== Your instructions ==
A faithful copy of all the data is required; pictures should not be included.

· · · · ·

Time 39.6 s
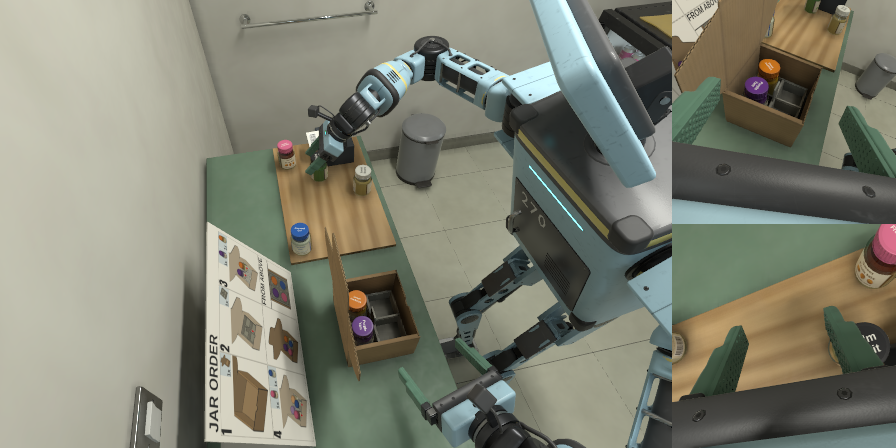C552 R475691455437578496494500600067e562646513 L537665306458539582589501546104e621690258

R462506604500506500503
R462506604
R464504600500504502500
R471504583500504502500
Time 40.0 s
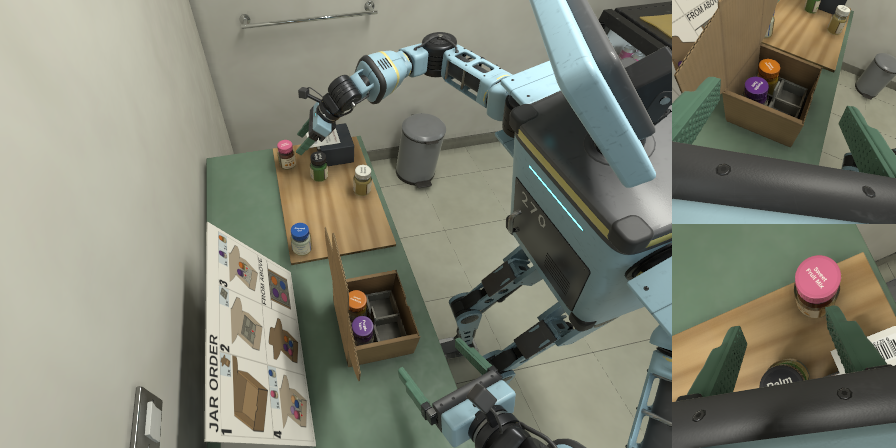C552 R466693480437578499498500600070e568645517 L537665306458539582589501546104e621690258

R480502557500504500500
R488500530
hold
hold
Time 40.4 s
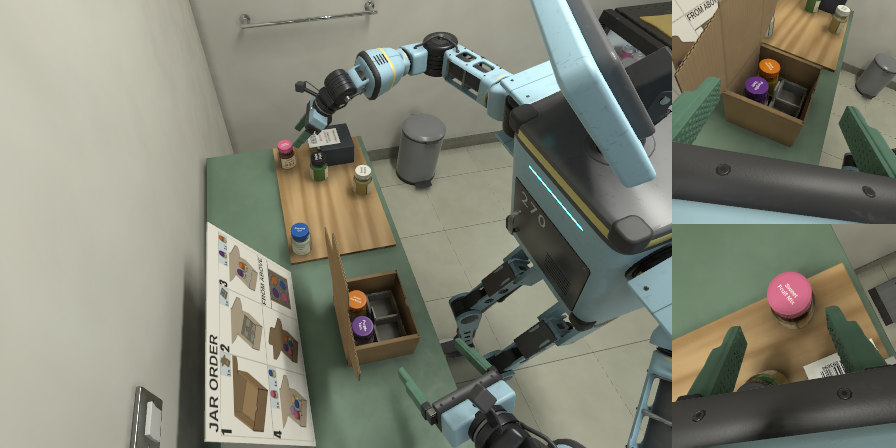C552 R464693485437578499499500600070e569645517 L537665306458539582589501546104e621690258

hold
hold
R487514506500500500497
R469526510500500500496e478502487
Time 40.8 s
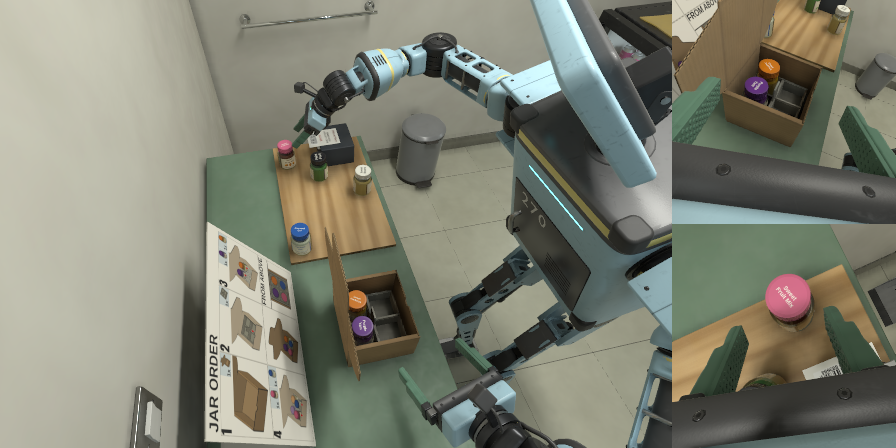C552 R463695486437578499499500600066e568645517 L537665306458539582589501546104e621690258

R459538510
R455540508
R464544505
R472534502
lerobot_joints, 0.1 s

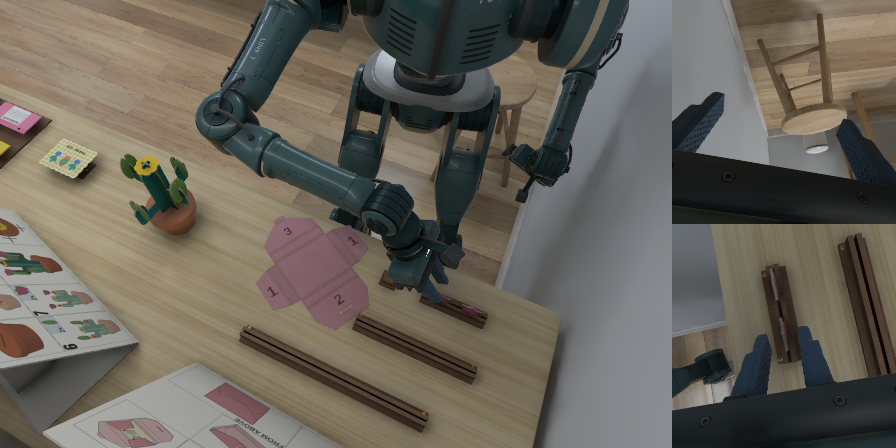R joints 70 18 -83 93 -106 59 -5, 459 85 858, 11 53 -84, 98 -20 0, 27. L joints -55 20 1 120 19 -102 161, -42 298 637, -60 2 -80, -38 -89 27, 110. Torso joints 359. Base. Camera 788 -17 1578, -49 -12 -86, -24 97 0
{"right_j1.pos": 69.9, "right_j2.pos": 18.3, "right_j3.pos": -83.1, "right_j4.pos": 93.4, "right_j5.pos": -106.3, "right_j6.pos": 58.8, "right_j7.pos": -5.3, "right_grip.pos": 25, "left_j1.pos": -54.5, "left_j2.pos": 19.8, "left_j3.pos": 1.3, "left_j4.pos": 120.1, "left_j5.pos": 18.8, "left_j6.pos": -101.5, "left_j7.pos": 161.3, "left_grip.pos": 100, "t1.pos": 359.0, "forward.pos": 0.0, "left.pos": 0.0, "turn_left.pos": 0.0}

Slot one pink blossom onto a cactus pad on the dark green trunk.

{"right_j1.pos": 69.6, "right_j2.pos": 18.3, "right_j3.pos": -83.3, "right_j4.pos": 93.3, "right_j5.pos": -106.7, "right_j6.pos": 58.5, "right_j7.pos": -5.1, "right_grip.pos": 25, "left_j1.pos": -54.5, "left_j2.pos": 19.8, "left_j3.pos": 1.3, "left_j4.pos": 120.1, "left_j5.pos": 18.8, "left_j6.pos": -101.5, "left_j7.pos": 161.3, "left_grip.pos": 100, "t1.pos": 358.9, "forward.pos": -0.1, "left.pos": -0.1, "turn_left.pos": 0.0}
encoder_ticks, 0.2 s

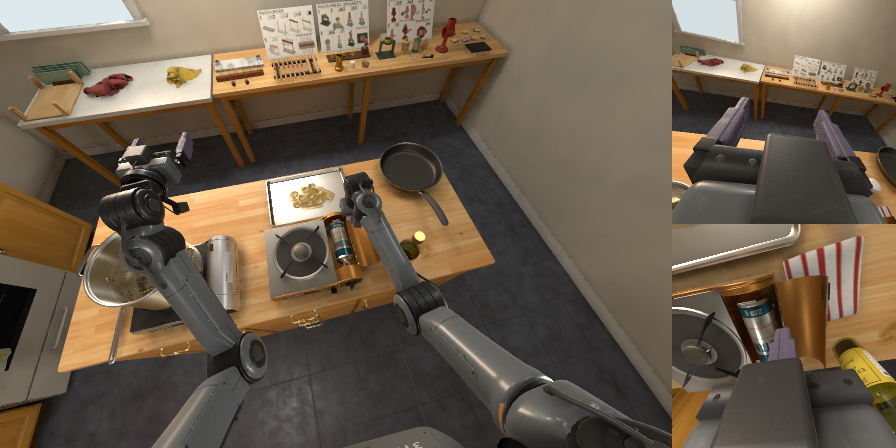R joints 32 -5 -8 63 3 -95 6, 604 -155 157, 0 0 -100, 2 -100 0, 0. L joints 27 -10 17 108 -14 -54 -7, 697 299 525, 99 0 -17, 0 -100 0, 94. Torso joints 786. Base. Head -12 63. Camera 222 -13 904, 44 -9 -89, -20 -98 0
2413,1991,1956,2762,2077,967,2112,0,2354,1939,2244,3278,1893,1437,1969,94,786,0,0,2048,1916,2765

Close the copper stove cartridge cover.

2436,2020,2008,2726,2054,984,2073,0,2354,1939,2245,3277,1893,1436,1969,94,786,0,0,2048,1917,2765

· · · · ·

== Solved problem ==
Time 39.6 s
C552 R475691455437578496494500600067e562646513 L537665306458539582589501546104e621690258

R462506604500506500503
R462506604
R464504600500504502500
R471504583500504502500
Time 40.0 s
C552 R466693480437578499498500600070e568645517 L537665306458539582589501546104e621690258

R480502557500504500500
R488500530
hold
hold
Time 40.4 s
C552 R464693485437578499499500600070e569645517 L537665306458539582589501546104e621690258

hold
hold
R487514506500500500497
R469526510500500500496e478502487
Time 40.8 s
C552 R463695486437578499499500600066e568645517 L537665306458539582589501546104e621690258

R459538510
R455540508
R464544505
R472534502
lerobot_joints, 0.1 s

R joints 70 18 -83 93 -106 59 -5, 459 85 858, 11 53 -84, 98 -20 0, 27. L joints -55 20 1 120 19 -102 161, -42 298 637, -60 2 -80, -38 -89 27, 110. Torso joints 359. Base. Camera 788 -17 1578, -49 -12 -86, -24 97 0
{"right_j1.pos": 69.9, "right_j2.pos": 18.3, "right_j3.pos": -83.1, "right_j4.pos": 93.4, "right_j5.pos": -106.3, "right_j6.pos": 58.8, "right_j7.pos": -5.3, "right_grip.pos": 25, "left_j1.pos": -54.5, "left_j2.pos": 19.8, "left_j3.pos": 1.3, "left_j4.pos": 120.1, "left_j5.pos": 18.8, "left_j6.pos": -101.5, "left_j7.pos": 161.3, "left_grip.pos": 100, "t1.pos": 359.0, "forward.pos": 0.0, "left.pos": 0.0, "turn_left.pos": 0.0}

Slot one pink blossom onto a cactus pad on the dark green trunk.

{"right_j1.pos": 69.6, "right_j2.pos": 18.3, "right_j3.pos": -83.3, "right_j4.pos": 93.3, "right_j5.pos": -106.7, "right_j6.pos": 58.5, "right_j7.pos": -5.1, "right_grip.pos": 25, "left_j1.pos": -54.5, "left_j2.pos": 19.8, "left_j3.pos": 1.3, "left_j4.pos": 120.1, "left_j5.pos": 18.8, "left_j6.pos": -101.5, "left_j7.pos": 161.3, "left_grip.pos": 100, "t1.pos": 358.9, "forward.pos": -0.1, "left.pos": -0.1, "turn_left.pos": 0.0}
encoder_ticks, 0.2 s

R joints 32 -5 -8 63 3 -95 6, 604 -155 157, 0 0 -100, 2 -100 0, 0. L joints 27 -10 17 108 -14 -54 -7, 697 299 525, 99 0 -17, 0 -100 0, 94. Torso joints 786. Base. Head -12 63. Camera 222 -13 904, 44 -9 -89, -20 -98 0
2413,1991,1956,2762,2077,967,2112,0,2354,1939,2244,3278,1893,1437,1969,94,786,0,0,2048,1916,2765

Close the copper stove cartridge cover.

2436,2020,2008,2726,2054,984,2073,0,2354,1939,2245,3277,1893,1436,1969,94,786,0,0,2048,1917,2765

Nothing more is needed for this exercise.